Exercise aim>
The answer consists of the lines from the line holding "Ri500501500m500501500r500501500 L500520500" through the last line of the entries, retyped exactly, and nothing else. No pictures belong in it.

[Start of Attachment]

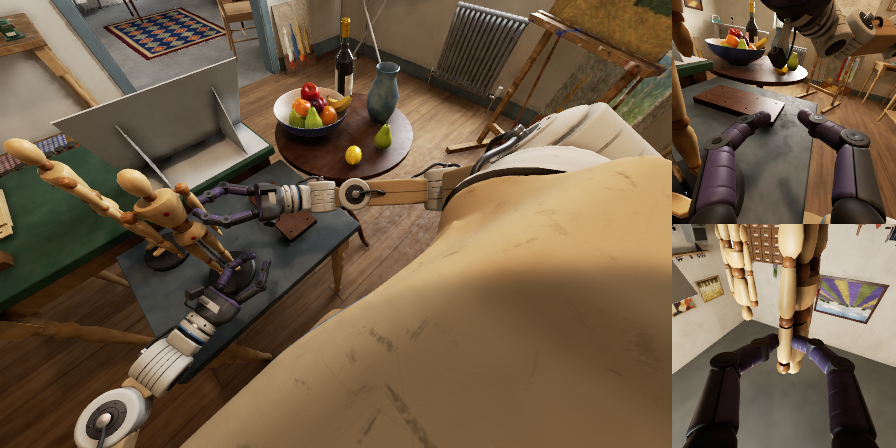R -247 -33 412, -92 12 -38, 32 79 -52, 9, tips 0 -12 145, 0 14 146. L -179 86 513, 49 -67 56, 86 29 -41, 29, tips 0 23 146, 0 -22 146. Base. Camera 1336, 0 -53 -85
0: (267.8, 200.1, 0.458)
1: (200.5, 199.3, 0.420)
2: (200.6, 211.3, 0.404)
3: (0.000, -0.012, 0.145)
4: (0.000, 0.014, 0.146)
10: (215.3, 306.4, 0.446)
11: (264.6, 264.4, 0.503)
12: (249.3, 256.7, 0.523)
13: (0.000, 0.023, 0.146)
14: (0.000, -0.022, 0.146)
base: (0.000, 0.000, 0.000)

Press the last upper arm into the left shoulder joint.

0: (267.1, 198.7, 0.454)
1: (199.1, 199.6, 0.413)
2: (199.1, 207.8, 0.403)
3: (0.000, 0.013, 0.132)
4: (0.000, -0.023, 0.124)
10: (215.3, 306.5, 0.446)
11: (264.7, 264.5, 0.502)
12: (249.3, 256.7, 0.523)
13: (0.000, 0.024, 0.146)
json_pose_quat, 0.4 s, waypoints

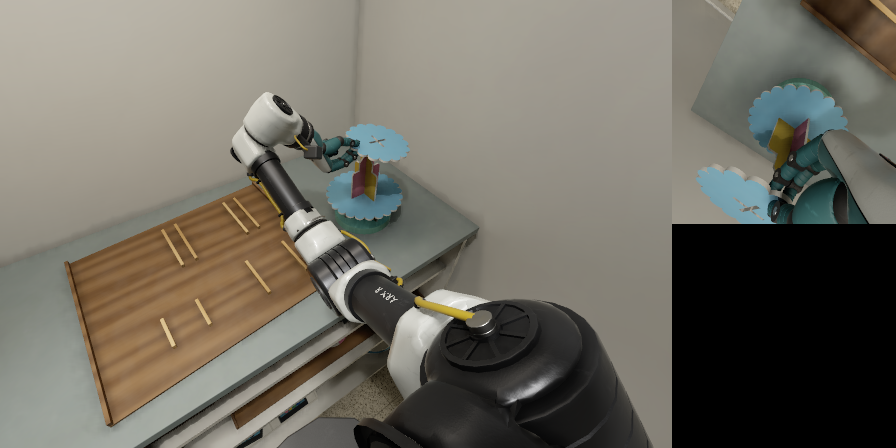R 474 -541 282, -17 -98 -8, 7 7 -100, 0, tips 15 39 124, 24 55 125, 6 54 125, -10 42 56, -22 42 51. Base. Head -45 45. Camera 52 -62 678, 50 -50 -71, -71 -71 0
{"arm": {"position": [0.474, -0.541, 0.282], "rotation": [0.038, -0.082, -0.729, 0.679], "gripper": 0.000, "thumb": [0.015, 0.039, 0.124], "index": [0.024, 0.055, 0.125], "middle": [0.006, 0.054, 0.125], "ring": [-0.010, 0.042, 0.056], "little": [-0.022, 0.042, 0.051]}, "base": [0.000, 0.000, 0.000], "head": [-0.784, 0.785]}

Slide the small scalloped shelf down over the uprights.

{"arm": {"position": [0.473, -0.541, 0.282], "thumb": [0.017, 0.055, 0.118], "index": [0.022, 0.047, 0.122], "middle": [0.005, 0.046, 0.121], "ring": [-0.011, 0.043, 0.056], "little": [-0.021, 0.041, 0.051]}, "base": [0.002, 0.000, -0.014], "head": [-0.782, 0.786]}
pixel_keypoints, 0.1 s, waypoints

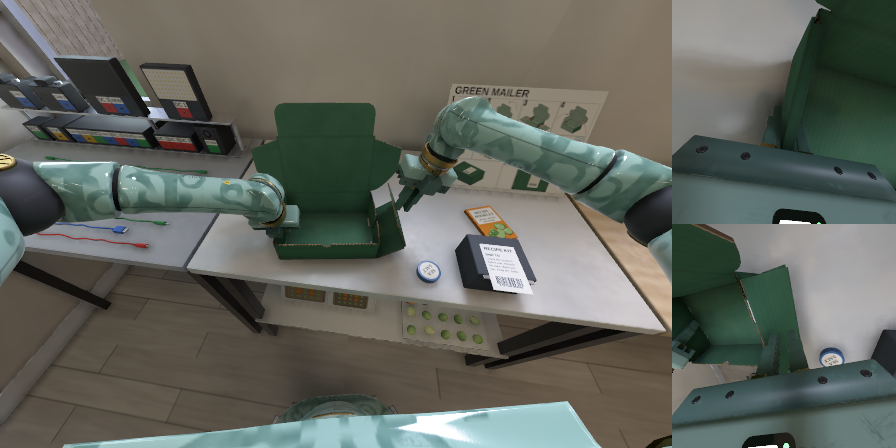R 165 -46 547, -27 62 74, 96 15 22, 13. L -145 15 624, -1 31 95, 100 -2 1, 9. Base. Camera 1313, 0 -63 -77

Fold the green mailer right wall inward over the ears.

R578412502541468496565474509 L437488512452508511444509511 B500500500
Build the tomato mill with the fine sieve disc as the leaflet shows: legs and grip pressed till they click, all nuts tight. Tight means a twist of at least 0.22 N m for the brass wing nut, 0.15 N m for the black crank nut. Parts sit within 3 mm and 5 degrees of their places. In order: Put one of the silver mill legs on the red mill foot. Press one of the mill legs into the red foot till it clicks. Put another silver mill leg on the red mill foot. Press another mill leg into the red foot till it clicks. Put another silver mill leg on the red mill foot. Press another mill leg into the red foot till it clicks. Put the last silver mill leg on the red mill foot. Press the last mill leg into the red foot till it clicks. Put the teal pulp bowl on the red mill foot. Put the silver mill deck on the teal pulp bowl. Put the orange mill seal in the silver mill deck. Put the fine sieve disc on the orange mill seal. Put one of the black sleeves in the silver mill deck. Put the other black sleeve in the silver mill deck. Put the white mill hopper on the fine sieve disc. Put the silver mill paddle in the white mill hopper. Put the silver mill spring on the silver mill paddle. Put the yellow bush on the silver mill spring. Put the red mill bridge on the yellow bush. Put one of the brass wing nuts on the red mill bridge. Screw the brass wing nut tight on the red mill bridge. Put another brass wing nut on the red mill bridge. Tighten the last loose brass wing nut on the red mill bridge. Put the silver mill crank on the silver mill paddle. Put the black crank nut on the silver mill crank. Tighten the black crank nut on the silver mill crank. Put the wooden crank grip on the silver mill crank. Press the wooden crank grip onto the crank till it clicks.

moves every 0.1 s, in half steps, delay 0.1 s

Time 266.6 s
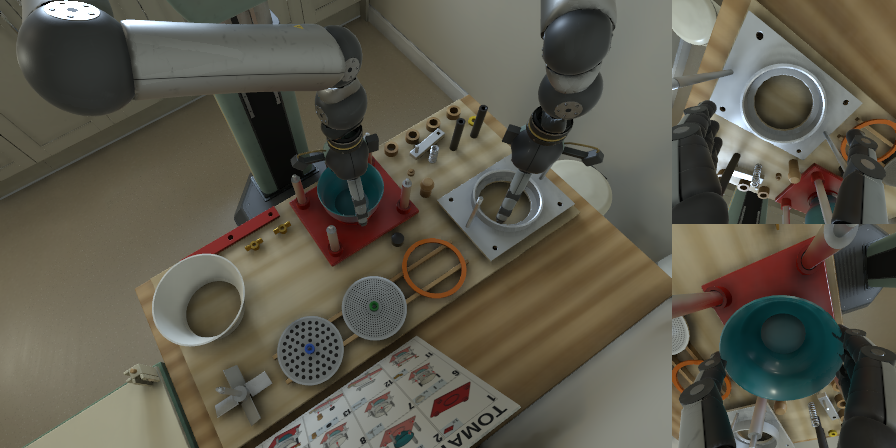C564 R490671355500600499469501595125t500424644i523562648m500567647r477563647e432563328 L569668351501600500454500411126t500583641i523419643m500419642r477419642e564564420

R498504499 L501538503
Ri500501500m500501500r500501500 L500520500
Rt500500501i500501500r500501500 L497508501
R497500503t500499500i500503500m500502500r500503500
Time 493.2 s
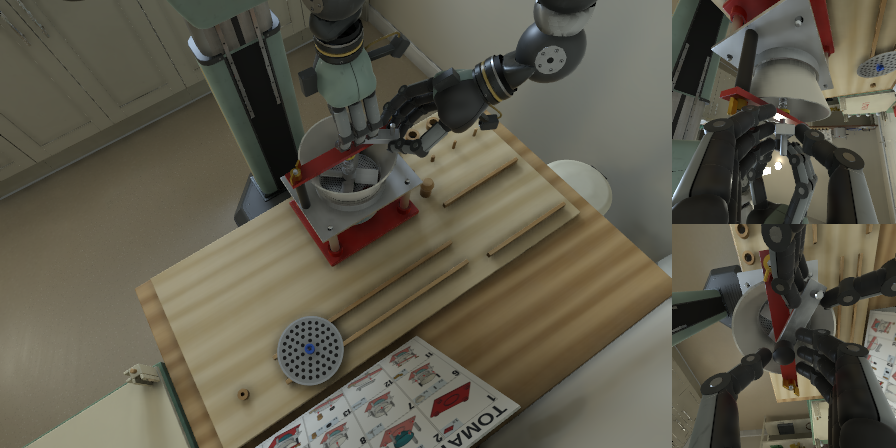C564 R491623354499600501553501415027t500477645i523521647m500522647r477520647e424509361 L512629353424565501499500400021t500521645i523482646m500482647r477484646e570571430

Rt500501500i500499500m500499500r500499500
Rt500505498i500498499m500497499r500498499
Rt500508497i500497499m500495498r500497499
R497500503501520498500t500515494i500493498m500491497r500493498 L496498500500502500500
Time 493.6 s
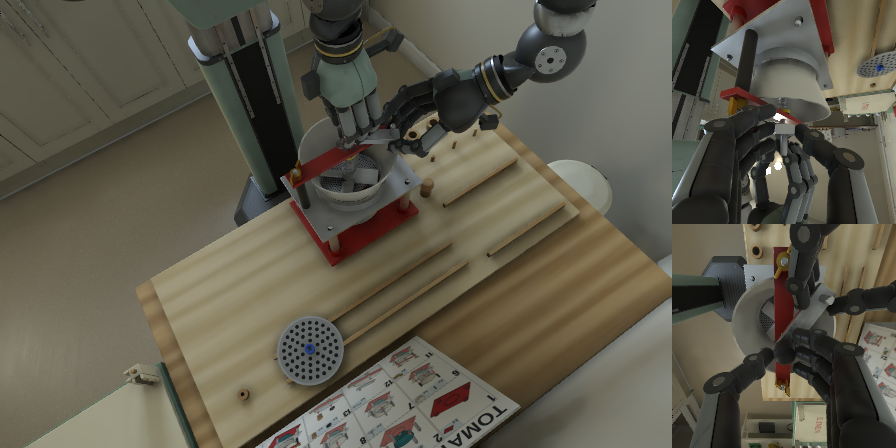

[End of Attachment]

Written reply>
Ri500501500m500501500r500501500 L500520500
Rt500500501i500501500r500501500 L497508501
R497500503t500499500i500503500m500502500r500503500
Time 493.2 s
C564 R491623354499600501553501415027t500477645i523521647m500522647r477520647e424509361 L512629353424565501499500400021t500521645i523482646m500482647r477484646e570571430

Rt500501500i500499500m500499500r500499500
Rt500505498i500498499m500497499r500498499
Rt500508497i500497499m500495498r500497499
R497500503501520498500t500515494i500493498m500491497r500493498 L496498500500502500500
Time 493.6 s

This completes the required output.